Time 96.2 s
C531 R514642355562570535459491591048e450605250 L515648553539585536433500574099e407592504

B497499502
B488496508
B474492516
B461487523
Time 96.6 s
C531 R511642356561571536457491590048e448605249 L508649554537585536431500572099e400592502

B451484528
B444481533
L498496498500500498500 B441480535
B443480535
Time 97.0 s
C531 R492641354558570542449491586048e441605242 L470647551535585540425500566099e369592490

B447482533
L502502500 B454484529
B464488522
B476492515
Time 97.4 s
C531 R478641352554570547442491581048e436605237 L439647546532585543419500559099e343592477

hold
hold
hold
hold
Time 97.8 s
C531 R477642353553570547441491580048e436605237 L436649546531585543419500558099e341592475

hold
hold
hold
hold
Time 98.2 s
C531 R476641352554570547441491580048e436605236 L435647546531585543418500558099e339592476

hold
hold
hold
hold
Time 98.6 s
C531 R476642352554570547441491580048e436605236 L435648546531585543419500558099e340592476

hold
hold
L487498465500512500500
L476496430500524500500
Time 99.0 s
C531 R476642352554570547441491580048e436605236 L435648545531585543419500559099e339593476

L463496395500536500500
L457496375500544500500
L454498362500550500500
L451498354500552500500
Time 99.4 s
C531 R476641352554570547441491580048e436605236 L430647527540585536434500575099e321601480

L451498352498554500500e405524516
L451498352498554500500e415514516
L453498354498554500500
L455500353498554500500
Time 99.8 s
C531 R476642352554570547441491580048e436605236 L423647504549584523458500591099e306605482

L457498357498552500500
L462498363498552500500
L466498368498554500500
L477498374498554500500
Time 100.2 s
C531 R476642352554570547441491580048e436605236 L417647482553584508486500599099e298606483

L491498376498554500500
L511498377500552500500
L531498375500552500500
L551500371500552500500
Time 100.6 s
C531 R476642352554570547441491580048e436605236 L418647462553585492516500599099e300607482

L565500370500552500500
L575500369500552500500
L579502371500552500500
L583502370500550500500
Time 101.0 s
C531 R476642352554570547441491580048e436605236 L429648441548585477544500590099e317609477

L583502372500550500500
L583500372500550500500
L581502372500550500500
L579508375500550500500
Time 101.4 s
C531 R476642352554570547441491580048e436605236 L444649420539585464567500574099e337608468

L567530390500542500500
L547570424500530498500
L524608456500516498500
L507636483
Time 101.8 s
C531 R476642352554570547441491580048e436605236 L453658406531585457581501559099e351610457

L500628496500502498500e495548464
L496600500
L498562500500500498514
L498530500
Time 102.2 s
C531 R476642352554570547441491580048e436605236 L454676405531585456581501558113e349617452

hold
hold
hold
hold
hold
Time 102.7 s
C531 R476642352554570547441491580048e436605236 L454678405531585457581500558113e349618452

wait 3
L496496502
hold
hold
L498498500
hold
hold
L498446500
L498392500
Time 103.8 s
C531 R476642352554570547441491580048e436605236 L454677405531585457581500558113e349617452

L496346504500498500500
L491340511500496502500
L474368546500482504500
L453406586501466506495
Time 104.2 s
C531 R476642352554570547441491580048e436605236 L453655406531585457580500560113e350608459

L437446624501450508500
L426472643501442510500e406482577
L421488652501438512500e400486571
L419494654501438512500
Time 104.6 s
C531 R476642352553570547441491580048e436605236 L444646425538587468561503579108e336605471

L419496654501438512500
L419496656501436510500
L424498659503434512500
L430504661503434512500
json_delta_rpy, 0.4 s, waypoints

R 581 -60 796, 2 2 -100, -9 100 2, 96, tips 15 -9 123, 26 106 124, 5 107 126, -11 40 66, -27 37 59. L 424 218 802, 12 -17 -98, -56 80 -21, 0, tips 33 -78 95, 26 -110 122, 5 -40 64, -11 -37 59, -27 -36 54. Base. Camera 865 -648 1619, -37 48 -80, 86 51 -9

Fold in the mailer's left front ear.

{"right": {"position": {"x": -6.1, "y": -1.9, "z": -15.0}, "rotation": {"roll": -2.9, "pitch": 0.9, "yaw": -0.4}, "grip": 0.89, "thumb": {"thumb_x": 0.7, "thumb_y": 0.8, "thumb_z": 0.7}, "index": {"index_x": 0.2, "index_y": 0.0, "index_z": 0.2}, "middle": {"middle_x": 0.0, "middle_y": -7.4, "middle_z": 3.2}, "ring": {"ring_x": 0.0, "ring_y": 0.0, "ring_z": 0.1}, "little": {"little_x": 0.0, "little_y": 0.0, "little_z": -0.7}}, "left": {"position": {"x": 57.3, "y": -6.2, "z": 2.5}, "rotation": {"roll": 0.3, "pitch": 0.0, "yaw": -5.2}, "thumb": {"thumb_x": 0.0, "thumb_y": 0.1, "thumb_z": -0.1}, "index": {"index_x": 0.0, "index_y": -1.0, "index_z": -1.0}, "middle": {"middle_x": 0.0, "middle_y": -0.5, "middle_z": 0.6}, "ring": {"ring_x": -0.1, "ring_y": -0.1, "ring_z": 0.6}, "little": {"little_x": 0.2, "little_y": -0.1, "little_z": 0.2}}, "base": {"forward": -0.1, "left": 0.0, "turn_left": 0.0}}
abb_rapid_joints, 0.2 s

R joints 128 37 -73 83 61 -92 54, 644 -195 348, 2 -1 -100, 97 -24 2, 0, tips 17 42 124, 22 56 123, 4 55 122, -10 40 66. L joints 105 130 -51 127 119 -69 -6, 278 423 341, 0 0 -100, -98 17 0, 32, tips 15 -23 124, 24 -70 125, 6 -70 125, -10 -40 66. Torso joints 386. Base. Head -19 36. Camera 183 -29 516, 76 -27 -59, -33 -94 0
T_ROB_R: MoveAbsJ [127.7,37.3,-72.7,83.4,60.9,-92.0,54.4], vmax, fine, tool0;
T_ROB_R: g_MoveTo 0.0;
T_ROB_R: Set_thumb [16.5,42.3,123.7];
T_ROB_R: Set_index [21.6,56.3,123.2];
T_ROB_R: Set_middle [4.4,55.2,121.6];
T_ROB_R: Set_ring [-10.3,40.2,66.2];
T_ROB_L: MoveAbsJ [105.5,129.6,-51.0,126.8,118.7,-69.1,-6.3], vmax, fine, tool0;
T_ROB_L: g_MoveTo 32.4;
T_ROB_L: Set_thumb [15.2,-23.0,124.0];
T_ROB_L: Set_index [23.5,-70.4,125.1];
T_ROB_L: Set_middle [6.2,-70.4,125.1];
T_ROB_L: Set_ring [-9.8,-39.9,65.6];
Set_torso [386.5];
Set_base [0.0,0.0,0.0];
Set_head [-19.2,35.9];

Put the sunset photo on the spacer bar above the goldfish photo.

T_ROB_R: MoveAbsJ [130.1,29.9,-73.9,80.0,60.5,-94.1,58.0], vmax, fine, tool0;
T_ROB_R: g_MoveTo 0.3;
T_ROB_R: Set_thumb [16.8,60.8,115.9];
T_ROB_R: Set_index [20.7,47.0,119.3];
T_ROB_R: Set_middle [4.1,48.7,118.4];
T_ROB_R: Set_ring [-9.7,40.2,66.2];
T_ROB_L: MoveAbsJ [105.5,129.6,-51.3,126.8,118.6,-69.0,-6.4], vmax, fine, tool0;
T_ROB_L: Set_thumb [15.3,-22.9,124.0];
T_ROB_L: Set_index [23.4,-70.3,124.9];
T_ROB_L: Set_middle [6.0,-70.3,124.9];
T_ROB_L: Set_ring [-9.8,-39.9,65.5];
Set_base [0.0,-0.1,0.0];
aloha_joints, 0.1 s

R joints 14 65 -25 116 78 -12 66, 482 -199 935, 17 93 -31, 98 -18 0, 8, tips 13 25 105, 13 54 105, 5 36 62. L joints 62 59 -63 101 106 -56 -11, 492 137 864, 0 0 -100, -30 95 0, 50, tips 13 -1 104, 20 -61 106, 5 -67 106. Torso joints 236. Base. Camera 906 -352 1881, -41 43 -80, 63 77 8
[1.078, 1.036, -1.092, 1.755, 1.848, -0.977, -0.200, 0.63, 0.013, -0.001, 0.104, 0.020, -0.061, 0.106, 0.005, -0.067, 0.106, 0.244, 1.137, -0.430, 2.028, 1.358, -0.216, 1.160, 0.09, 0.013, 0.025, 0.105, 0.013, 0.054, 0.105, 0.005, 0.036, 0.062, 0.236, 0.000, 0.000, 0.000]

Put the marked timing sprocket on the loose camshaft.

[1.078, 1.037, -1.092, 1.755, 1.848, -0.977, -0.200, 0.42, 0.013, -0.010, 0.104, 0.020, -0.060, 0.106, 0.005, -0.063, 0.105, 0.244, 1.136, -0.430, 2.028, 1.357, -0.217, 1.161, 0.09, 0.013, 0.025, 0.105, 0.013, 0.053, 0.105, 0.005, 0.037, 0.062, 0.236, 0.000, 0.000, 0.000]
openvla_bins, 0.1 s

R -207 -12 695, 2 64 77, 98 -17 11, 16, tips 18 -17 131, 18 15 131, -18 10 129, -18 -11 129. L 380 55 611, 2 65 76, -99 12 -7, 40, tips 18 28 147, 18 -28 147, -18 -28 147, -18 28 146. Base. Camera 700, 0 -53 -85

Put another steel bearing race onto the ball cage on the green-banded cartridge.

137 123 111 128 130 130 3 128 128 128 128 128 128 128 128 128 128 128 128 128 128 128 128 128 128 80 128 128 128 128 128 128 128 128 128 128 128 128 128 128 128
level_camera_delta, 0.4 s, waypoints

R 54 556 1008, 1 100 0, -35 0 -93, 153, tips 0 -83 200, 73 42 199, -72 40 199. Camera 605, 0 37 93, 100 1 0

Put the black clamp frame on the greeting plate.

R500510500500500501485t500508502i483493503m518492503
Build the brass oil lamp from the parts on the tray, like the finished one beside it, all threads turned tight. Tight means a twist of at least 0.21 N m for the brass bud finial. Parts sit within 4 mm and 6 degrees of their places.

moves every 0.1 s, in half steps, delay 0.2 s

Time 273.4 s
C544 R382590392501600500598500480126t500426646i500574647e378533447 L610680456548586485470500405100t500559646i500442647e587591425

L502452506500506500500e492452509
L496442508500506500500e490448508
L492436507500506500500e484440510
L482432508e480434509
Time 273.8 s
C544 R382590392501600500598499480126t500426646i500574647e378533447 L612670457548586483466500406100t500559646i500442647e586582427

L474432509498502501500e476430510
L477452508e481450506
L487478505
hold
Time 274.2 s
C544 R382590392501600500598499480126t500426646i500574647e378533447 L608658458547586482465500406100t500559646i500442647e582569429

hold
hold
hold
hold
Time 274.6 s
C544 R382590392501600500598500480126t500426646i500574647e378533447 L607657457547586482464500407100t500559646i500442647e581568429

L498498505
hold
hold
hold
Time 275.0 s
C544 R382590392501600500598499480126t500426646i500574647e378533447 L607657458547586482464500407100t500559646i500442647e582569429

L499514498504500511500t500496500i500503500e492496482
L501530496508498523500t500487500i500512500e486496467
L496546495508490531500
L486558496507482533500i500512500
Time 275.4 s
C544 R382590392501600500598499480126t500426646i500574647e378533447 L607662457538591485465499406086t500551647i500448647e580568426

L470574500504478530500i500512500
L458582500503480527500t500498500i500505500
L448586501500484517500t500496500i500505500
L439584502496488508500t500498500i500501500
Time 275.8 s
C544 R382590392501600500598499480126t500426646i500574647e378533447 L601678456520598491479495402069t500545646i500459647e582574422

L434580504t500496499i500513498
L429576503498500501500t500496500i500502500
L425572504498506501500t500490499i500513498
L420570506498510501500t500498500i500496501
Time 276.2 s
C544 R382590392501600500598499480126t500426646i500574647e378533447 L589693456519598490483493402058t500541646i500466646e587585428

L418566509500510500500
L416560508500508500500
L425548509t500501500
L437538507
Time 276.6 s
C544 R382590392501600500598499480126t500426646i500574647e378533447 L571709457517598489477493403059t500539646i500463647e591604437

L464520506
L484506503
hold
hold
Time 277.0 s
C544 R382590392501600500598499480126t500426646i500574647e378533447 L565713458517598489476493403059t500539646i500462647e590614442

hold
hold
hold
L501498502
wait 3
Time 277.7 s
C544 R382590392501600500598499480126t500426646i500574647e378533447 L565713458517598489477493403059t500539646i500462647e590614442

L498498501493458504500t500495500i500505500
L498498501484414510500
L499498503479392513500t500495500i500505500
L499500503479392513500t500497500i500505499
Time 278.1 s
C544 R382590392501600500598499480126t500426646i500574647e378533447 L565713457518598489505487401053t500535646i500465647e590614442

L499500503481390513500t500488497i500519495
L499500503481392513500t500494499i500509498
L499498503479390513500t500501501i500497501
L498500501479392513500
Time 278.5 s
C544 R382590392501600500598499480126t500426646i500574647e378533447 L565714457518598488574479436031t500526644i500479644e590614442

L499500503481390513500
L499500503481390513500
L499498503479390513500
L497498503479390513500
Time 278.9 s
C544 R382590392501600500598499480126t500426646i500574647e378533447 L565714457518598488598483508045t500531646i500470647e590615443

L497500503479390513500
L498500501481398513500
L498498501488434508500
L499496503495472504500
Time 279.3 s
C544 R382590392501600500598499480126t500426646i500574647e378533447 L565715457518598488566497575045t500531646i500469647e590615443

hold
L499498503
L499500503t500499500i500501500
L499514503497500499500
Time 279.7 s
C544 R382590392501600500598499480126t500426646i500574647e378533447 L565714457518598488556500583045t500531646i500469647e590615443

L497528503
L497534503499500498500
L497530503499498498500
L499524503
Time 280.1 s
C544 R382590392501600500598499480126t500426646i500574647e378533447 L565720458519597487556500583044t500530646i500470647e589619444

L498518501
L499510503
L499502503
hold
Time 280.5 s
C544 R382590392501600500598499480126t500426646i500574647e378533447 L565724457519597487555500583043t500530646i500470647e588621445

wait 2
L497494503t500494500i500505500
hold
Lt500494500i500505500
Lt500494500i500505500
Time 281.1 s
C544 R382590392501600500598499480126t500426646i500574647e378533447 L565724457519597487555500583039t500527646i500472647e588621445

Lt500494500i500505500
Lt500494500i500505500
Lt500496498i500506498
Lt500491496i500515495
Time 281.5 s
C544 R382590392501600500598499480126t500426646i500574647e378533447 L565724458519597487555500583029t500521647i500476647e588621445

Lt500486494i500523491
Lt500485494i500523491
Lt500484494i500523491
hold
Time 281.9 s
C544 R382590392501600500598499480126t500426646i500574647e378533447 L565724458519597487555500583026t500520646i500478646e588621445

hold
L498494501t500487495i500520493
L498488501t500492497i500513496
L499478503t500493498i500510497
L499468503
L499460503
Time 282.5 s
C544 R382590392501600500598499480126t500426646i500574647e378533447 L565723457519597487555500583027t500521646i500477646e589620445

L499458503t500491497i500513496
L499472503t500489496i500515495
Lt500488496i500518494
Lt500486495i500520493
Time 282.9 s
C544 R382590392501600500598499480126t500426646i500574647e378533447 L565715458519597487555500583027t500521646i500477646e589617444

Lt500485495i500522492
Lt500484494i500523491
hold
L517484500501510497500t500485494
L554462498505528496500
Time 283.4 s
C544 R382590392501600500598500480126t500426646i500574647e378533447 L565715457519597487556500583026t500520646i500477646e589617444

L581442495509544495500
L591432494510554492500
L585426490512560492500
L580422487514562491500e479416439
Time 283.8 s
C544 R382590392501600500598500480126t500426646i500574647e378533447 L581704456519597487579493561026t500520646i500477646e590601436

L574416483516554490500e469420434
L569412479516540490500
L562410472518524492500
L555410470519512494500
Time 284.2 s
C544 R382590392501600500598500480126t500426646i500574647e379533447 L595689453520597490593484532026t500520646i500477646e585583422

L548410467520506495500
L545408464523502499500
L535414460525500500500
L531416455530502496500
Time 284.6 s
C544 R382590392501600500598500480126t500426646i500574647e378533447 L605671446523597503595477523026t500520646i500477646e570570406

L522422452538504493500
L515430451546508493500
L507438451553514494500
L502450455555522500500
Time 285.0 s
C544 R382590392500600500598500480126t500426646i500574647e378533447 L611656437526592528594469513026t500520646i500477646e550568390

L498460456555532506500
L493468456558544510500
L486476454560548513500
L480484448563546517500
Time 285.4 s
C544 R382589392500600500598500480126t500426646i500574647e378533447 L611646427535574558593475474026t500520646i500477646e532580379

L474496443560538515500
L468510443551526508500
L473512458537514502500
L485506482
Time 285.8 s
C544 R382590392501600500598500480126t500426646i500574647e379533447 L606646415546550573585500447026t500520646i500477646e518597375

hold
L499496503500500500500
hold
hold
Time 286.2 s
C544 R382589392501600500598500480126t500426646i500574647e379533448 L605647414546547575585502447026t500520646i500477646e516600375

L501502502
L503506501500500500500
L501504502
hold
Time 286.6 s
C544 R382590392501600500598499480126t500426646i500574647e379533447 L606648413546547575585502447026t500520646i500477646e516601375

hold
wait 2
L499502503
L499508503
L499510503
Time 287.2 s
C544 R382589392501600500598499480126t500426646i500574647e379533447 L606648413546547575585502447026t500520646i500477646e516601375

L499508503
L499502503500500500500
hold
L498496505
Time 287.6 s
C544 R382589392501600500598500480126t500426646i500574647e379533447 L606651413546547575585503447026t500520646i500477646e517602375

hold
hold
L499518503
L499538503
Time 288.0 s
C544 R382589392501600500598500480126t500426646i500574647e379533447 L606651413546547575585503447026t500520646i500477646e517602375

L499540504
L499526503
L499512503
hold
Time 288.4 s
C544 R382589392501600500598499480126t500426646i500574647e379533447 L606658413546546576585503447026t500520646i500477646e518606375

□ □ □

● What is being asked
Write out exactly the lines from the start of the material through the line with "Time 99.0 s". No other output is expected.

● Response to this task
Time 96.2 s
C531 R514642355562570535459491591048e450605250 L515648553539585536433500574099e407592504

B497499502
B488496508
B474492516
B461487523
Time 96.6 s
C531 R511642356561571536457491590048e448605249 L508649554537585536431500572099e400592502

B451484528
B444481533
L498496498500500498500 B441480535
B443480535
Time 97.0 s
C531 R492641354558570542449491586048e441605242 L470647551535585540425500566099e369592490

B447482533
L502502500 B454484529
B464488522
B476492515
Time 97.4 s
C531 R478641352554570547442491581048e436605237 L439647546532585543419500559099e343592477

hold
hold
hold
hold
Time 97.8 s
C531 R477642353553570547441491580048e436605237 L436649546531585543419500558099e341592475

hold
hold
hold
hold
Time 98.2 s
C531 R476641352554570547441491580048e436605236 L435647546531585543418500558099e339592476

hold
hold
hold
hold
Time 98.6 s
C531 R476642352554570547441491580048e436605236 L435648546531585543419500558099e340592476

hold
hold
L487498465500512500500
L476496430500524500500
Time 99.0 s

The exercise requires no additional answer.